1 Dans les paysages en train de naître dans le monde, ceux de la Chine et du Golfe persique sont sans doute parmi les plus spectaculaires : immenses chantiers dominés par des grues qui travaillent parfois 7 jours sur 7 et 24 heures sur 24. Cette mutation est d’autant plus surprenante que le pouvoir chinois a longtemps privilégié le rôle politique et symbolique de la ville sur sa raison économique. On attribue ce faible développement des villes dans l’histoire de la Chine au manque de chartes, de franchises et d’outils de droit privé, à ces carcans qu’ont été les plans en damier, les fossés, les forteresses. Plusieurs politiques urbaines ont été adoptées depuis la fin de l’Empire en 1911 avec des visions idéologiques qui ont évolué. Aujourd’hui, les villes chinoises sont devenues de vastes territoires en construction. Ainsi, Giuyang, capitale de la province du Guizhou, « petite » ville au bord de la rivière Nanming, à 1270 m d’altitude.
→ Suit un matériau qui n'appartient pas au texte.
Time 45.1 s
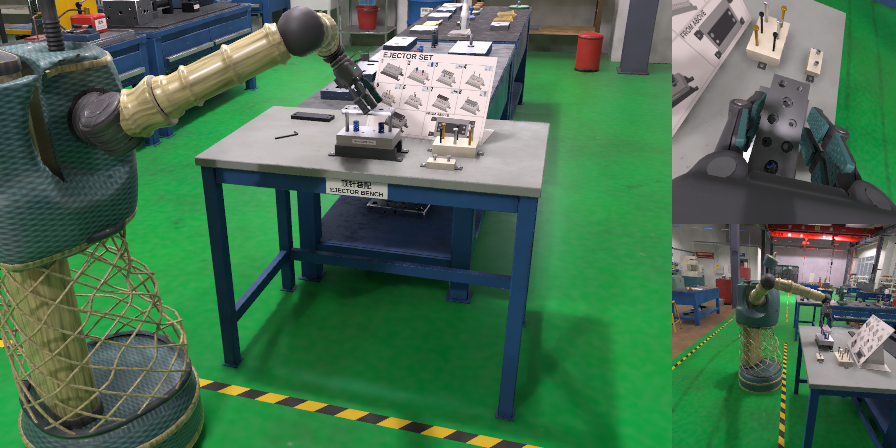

2 La population a dépassé les 3 millions d’habitants en l’an 2000. Appelée Shunyuan (順元), l’actuelle Guiyang a été fondée au XIIIe siècle sous la dynastie mongole des Yuan pour pacifier la région. Son rôle politique de capitale a été renforcé sous les Ming qui leur succédèrent et les Qing jusqu’en 1911. Industrialisée, reliée au réseau ferroviaire en 1959, elle connaît une croissance démographique exponentielle depuis la fin du XXe siècle.

3 Le cœur de la ville qui était le centre d’un damier a été un peu englouti par les travaux routiers nécessaires pour fluidifier le trafic automobile. Dans le méandre de la rivière, les autorités ont gardé un témoignage d’architecture bouddhiste (ci-contre), destiné à « ethniciser » la skykine de style international et quelque peu arrogante.

Description de l'image par IA : Un temple traditionnel éclairé au coucher du soleil, entouré de gratte-ciels modernes, reflété dans l'eau calme.

4 La dernière décennie a été fulgurante en matière urbaine : la ville des années 1960-70 équipée de « blocs » d’une dizaine d’étages est en profond remaniement. Guiyang s’est équipée de plusieurs dizaines de tours, dont certaines ont plus de cinquante étages. Comme toutes les villes qui ont des sites de collines intra-urbaines (Rome, Paris, Mascate, etc.), Guiyang doit construire au-delà de ce qui a été une limite urbaine, les collines à l’arrière-plan dont les formes ne sont pas sans rappeler les montagnes dans les toiles de… Léonard de Vinci. Des satellites (Liuguang, Kaiyang, Xifeng, etc.) sont en cours d’édification sur d’immenses chantiers qui se dotent tous d’un centre d’activité : ici une université, là un technopole, ou une manufacture, un parc, un centre de loisirs… Une ville qui adopte des airs de skyline hongkongaise et se coule par petites touches dans le moule d’un urbanisme de style cosmopolite et mondialisé.

5 G. F.

Description de l'image par IA : Ville moderne avec des gratte-ciels, une rivière sinueuse et des montagnes en arrière-plan.